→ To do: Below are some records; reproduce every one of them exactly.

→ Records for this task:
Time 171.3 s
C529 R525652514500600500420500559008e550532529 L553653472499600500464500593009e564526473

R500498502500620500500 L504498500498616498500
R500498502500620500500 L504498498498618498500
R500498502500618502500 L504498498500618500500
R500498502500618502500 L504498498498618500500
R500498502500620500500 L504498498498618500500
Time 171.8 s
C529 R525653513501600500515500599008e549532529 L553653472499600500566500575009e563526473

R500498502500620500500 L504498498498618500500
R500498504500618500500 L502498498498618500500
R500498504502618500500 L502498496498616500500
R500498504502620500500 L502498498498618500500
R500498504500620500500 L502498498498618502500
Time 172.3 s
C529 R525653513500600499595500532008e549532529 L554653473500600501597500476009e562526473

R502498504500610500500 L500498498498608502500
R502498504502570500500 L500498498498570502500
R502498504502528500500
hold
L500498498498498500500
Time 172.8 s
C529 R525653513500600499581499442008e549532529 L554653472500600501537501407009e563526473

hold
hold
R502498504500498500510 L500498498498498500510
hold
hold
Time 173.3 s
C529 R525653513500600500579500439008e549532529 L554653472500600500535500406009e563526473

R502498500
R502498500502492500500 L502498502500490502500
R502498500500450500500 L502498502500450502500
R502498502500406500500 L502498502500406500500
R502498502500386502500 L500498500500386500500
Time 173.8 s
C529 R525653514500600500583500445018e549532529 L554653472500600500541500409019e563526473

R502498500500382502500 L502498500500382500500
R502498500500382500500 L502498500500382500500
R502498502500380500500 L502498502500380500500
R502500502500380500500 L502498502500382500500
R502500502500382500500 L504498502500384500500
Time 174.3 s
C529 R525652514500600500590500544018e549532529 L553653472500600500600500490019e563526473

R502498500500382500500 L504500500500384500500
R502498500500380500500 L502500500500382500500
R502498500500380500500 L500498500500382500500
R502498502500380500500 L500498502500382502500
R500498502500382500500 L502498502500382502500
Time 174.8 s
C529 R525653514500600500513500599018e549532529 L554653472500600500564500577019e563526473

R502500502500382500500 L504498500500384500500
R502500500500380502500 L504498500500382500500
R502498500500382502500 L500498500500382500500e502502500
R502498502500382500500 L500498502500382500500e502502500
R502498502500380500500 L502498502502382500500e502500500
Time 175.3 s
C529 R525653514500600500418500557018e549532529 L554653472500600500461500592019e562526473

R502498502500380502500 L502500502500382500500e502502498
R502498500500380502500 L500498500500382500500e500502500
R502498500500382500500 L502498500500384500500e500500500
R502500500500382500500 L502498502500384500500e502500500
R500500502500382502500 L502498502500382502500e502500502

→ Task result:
Time 171.3 s
C529 R525652514500600500420500559008e550532529 L553653472499600500464500593009e564526473

R500498502500620500500 L504498500498616498500
R500498502500620500500 L504498498498618498500
R500498502500618502500 L504498498500618500500
R500498502500618502500 L504498498498618500500
R500498502500620500500 L504498498498618500500
Time 171.8 s
C529 R525653513501600500515500599008e549532529 L553653472499600500566500575009e563526473

R500498502500620500500 L504498498498618500500
R500498504500618500500 L502498498498618500500
R500498504502618500500 L502498496498616500500
R500498504502620500500 L502498498498618500500
R500498504500620500500 L502498498498618502500
Time 172.3 s
C529 R525653513500600499595500532008e549532529 L554653473500600501597500476009e562526473

R502498504500610500500 L500498498498608502500
R502498504502570500500 L500498498498570502500
R502498504502528500500
hold
L500498498498498500500
Time 172.8 s
C529 R525653513500600499581499442008e549532529 L554653472500600501537501407009e563526473

hold
hold
R502498504500498500510 L500498498498498500510
hold
hold
Time 173.3 s
C529 R525653513500600500579500439008e549532529 L554653472500600500535500406009e563526473

R502498500
R502498500502492500500 L502498502500490502500
R502498500500450500500 L502498502500450502500
R502498502500406500500 L502498502500406500500
R502498502500386502500 L500498500500386500500
Time 173.8 s
C529 R525653514500600500583500445018e549532529 L554653472500600500541500409019e563526473

R502498500500382502500 L502498500500382500500
R502498500500382500500 L502498500500382500500
R502498502500380500500 L502498502500380500500
R502500502500380500500 L502498502500382500500
R502500502500382500500 L504498502500384500500
Time 174.3 s
C529 R525652514500600500590500544018e549532529 L553653472500600500600500490019e563526473

R502498500500382500500 L504500500500384500500
R502498500500380500500 L502500500500382500500
R502498500500380500500 L500498500500382500500
R502498502500380500500 L500498502500382502500
R500498502500382500500 L502498502500382502500
Time 174.8 s
C529 R525653514500600500513500599018e549532529 L554653472500600500564500577019e563526473

R502500502500382500500 L504498500500384500500
R502500500500380502500 L504498500500382500500
R502498500500382502500 L500498500500382500500e502502500
R502498502500382500500 L500498502500382500500e502502500
R502498502500380500500 L502498502502382500500e502500500
Time 175.3 s
C529 R525653514500600500418500557018e549532529 L554653472500600500461500592019e562526473

R502498502500380502500 L502500502500382500500e502502498
R502498500500380502500 L500498500500382500500e500502500
R502498500500382500500 L502498500500384500500e500500500
R502500500500382500500 L502498502500384500500e502500500
R500500502500382502500 L502498502500382502500e502500502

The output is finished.